Kant’s dogmatic slumber may have been disturbed by Hume’s scepticism, but it was not long before he was snoring soundly again” (p42).

[5] Of course, the assumption that human population will continue to grow contradicts the demographic transition model, whereby it is assumed that a decline in fertility inevitably accompanies economic development. However, while it is true that declining fertility has accompanied increasing prosperity in many parts of the world, it is not at all clear why this has occurred. Indeed, from sociobiological perspective, increases in wealth should lead to an increased reproductive rate, as organisms channel their greater material resources into increased reproductive success, the ultimate currency of natural selection. It is therefore questionable how much faith we should place in the universality of a process the causes of which are so little understood. Moreover, the assumption that improved living-standards in the so-called ‘developing world’ will inevitably lead to reductions in fertility obviously presupposes that the so-called ‘developing world’ will indeed ‘develop’ and that living standards will indeed improve, a obviously questionable assumption. Ultimately, the very term ‘developing world’ may turn out to represent a classic case of wishful thinking. 

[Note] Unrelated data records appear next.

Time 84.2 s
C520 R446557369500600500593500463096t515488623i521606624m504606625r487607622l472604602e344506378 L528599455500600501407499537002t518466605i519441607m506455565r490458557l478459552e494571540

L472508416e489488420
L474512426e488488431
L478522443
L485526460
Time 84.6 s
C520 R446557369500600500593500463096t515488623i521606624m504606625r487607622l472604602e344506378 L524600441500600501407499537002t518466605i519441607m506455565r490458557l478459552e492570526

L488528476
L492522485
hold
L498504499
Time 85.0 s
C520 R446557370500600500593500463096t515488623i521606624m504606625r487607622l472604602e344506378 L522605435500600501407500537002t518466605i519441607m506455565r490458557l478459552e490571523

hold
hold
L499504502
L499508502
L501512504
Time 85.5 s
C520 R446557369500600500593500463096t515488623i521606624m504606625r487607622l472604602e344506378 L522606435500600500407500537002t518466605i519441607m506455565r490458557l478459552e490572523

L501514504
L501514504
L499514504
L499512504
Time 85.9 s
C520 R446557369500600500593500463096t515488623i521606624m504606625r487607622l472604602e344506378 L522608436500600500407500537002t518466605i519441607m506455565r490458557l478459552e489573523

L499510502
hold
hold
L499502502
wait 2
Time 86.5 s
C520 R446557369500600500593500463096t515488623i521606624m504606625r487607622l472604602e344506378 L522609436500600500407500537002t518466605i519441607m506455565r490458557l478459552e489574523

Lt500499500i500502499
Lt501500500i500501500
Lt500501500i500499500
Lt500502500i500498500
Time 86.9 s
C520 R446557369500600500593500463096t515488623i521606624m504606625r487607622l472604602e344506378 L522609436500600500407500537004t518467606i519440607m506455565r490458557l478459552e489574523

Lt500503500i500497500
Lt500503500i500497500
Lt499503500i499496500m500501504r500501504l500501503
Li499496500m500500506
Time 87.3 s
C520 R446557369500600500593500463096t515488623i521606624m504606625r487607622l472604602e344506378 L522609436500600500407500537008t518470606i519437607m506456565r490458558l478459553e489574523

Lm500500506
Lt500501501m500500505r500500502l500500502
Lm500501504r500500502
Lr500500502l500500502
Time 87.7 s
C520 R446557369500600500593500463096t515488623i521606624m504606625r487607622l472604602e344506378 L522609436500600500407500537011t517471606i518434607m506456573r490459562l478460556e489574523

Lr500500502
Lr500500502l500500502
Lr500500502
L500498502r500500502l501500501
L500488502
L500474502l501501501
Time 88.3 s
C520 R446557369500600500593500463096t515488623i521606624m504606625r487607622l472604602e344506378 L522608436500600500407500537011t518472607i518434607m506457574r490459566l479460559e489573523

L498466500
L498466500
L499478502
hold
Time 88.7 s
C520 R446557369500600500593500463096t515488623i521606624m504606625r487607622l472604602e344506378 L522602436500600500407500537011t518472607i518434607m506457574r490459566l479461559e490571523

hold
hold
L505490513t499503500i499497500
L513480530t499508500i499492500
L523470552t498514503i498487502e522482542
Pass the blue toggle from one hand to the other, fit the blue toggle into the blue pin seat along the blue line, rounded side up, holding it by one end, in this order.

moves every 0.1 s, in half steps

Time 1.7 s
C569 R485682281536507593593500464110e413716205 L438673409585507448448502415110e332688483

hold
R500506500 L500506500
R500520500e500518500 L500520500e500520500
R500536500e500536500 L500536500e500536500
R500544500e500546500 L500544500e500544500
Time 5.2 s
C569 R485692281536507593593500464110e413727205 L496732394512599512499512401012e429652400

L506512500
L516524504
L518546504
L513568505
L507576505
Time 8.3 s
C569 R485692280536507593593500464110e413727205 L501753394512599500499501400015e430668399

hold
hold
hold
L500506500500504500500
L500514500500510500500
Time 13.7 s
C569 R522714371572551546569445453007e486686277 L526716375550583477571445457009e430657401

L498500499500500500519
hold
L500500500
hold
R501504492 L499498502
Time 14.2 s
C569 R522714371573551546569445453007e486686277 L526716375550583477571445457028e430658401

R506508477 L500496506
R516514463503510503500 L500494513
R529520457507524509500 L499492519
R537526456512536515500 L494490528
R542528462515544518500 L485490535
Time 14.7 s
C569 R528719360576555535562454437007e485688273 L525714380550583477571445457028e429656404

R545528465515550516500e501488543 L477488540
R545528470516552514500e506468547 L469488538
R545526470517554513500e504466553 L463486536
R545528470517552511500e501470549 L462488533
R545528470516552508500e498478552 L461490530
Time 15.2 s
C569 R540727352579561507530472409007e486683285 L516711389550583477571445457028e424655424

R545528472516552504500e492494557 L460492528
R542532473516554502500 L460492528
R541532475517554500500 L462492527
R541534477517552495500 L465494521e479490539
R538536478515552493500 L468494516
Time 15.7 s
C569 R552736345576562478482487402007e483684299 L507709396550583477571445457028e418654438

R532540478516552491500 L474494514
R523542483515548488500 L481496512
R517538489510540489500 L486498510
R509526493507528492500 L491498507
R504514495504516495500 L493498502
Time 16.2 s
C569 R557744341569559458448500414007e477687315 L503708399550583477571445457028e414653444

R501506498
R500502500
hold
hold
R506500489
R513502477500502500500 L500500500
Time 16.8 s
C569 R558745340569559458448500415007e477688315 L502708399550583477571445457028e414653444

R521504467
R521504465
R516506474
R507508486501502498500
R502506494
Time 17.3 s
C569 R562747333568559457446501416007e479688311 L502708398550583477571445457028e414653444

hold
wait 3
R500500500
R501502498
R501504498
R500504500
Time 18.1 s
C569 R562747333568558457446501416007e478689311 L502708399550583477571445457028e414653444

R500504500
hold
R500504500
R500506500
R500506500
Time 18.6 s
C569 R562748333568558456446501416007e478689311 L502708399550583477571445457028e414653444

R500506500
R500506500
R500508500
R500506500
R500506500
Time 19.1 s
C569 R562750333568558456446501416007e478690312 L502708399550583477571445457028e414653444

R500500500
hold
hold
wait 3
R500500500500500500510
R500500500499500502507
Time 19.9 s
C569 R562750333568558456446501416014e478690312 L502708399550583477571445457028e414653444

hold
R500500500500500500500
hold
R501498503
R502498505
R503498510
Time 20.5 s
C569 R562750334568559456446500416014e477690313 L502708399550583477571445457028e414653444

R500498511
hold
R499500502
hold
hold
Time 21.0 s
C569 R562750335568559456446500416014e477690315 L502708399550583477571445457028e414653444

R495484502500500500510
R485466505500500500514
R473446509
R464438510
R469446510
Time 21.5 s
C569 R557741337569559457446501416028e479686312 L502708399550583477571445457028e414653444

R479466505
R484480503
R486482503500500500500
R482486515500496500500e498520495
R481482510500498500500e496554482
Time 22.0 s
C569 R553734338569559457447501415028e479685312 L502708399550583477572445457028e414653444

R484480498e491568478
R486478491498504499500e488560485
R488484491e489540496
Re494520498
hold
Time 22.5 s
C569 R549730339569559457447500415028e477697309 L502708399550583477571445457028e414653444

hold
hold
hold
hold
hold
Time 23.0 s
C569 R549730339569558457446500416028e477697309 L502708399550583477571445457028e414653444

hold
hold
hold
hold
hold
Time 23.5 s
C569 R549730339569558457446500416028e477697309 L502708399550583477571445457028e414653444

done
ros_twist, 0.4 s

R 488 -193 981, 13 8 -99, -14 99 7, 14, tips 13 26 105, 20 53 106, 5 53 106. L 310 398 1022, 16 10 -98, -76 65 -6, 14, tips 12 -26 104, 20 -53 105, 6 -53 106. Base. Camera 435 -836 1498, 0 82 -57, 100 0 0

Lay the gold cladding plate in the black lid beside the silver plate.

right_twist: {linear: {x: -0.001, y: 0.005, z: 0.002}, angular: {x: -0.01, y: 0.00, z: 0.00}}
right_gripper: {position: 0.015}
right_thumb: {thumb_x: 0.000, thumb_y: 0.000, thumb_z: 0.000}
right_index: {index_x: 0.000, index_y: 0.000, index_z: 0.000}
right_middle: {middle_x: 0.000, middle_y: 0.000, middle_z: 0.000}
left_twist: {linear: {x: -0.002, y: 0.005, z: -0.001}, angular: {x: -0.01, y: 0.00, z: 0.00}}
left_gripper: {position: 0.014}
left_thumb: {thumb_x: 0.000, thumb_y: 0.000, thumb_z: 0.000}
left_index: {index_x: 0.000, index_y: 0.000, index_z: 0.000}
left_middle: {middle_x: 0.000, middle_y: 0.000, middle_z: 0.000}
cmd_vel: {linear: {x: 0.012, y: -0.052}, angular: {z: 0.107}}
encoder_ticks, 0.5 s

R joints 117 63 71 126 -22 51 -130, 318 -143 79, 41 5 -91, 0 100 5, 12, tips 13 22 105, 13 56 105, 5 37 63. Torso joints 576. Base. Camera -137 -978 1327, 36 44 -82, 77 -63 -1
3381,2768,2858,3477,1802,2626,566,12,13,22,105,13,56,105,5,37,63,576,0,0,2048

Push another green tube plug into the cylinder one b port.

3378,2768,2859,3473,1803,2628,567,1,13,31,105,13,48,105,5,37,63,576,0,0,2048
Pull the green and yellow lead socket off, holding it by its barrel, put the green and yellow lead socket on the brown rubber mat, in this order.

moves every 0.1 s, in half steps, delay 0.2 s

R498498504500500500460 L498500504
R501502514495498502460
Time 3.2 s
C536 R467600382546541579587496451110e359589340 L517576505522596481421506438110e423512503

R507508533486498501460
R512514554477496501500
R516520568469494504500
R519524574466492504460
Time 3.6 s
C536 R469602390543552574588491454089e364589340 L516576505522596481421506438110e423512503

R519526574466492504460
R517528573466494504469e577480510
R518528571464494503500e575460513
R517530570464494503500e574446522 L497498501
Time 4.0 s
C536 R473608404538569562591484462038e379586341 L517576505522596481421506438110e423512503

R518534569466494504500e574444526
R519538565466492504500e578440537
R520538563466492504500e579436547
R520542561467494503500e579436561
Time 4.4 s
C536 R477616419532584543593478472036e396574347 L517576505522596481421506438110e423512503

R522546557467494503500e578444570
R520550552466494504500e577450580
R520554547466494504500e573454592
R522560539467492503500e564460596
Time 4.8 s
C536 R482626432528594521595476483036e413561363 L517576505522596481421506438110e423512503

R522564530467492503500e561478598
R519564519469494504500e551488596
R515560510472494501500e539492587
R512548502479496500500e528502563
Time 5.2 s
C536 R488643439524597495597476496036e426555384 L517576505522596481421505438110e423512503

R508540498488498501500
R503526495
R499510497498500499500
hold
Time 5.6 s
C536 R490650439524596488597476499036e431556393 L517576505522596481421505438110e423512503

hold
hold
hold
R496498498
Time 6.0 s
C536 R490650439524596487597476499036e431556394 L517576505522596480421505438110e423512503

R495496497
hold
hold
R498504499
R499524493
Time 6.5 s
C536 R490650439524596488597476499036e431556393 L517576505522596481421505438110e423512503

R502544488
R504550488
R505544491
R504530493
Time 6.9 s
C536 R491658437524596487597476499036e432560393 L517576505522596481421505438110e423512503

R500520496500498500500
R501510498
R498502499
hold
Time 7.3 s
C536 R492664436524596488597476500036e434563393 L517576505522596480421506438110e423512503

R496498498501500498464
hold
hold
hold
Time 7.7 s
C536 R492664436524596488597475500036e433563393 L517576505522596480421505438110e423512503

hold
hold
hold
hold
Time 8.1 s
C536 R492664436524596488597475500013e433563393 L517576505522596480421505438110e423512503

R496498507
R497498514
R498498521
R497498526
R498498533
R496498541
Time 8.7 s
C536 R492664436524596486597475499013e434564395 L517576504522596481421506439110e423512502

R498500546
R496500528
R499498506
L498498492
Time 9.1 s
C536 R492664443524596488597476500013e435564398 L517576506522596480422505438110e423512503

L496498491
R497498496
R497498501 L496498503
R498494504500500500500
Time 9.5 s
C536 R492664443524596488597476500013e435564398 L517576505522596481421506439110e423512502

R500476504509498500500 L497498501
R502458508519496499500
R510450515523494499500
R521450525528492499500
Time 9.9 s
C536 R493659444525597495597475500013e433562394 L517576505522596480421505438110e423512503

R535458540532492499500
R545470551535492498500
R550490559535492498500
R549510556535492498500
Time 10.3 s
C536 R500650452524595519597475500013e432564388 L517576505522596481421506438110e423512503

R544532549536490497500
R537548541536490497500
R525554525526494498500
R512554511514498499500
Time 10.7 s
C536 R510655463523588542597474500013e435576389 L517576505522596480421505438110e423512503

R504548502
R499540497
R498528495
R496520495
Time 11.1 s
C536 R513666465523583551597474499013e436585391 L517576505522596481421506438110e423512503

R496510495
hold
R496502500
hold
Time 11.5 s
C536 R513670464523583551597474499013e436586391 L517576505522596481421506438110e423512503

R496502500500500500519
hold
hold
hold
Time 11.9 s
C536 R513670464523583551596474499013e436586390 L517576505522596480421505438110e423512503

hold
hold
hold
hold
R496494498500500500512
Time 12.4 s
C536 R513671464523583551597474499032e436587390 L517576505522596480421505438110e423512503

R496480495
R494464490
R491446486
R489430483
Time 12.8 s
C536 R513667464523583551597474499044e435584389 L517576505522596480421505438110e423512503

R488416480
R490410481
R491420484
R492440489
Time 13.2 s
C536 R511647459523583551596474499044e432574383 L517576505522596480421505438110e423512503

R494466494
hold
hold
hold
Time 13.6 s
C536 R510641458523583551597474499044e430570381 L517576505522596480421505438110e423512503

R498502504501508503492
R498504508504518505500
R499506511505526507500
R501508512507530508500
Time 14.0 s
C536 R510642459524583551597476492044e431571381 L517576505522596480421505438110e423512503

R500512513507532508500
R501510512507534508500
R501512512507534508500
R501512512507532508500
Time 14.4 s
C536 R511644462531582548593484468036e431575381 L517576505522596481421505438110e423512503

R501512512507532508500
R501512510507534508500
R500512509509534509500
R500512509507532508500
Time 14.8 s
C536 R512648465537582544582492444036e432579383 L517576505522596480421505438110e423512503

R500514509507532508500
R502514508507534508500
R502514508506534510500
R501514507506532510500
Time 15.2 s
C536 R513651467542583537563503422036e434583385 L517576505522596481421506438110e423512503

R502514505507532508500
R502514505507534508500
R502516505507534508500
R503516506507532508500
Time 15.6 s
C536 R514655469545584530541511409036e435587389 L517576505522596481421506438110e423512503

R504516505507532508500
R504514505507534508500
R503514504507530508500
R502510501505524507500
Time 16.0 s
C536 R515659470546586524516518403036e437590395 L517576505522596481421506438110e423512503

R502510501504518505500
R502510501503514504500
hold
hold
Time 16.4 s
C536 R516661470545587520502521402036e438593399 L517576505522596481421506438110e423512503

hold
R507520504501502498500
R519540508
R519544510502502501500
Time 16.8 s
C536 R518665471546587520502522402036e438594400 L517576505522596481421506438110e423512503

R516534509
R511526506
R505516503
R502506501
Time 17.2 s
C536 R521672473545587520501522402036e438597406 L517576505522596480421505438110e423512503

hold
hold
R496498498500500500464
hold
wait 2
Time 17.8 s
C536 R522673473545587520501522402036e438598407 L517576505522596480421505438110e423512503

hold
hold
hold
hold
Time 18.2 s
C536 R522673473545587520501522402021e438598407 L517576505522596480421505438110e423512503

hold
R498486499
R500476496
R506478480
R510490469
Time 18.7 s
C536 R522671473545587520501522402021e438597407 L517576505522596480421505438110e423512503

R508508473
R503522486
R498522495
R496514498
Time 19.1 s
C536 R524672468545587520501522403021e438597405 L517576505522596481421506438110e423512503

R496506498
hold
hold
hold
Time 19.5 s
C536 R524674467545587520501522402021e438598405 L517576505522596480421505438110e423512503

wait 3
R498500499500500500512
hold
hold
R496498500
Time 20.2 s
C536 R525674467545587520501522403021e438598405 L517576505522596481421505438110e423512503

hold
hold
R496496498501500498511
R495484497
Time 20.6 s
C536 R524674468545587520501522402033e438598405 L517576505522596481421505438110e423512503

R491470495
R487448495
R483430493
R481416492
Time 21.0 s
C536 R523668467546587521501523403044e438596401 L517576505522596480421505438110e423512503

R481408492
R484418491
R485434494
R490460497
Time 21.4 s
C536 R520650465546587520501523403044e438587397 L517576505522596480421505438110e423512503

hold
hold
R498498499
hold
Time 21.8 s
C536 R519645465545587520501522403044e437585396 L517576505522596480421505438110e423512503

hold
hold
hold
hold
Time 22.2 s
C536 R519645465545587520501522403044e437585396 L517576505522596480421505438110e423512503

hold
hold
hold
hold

[6] Thus, of the bizarre pseudoscience of cryonics, whereby individuals pay private companies for the service of freezing their brains or whole bodies after death, in the hope that, with future advances in technology, they can later be resurrected, he notes that the ostensible immortality promised by such a procedure is itself dependent on the very immortality of the private companies offering the service, and of the very economic and legal system (including contractual obligations) within which such companies operate.

If the companies that store the waiting cadavers do not go under in stock market crashes, they will be swept away by war or revolutions” (Heresies: Against Progress and Other Illusions: p67).

[7] Actually, heredity surely also plays a role, as traits such as empathy and agreeableness are partly heritable, as is sociopathy and criminality.